Sánchez ha asegurado que no existen evidencias que demuestren que las autoridades marroquíes organizaran o ejecutaran la entrada masiva de inmigrantes del 30 de julio. "No hay pruebas", ha afirmado ante los diputados.
El jefe del Ejecutivo ha añadido que, si aparecieran elementos "sólidos" que apuntaran directamente a Rabat, España respondería "con total contundencia". Sánchez ha defendido además que su Gobierno actuaría frente a cualquier potencia extranjera si las circunstancias lo exigieran.
Pedro Sánchez descarta que Marruecos provocara la crisis de Ceuta: "No hay pruebas"
Sánchez mantiene su respaldo a Marruecos
La posición expresada por Sánchez mantiene a Marruecos al margen de cualquier responsabilidad acreditada por el Gobierno en lo sucedido en Ceuta. El presidente ha insistido en diferenciar las sospechas existentes de las pruebas que, según sostiene, maneja actualmente el Ejecutivo.

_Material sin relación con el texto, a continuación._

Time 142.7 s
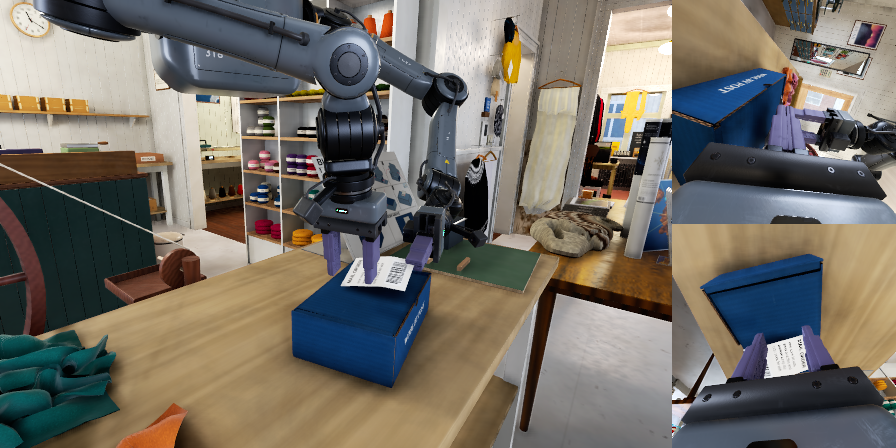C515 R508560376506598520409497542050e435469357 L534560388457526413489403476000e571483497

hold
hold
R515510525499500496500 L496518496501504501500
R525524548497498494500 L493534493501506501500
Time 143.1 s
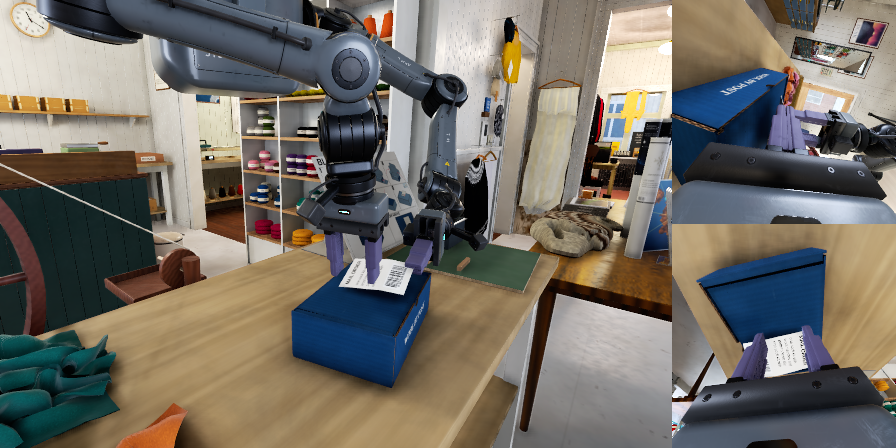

Sus declaraciones llegan después de semanas de debate sobre la actuación marroquí durante la crisis y sobre la información disponible antes del 30 de julio. Sánchez ha optado por rechazar cualquier acusación directa contra Rabat mientras no existan, según sus palabras, evidencias concluyentes.
El presidente también ha recurrido a la guerra de Irak para defender esta postura. Ha recordado aquel episodio para justificar que su Ejecutivo no tomará decisiones contra otro país apoyándose en pruebas que considere insuficientes.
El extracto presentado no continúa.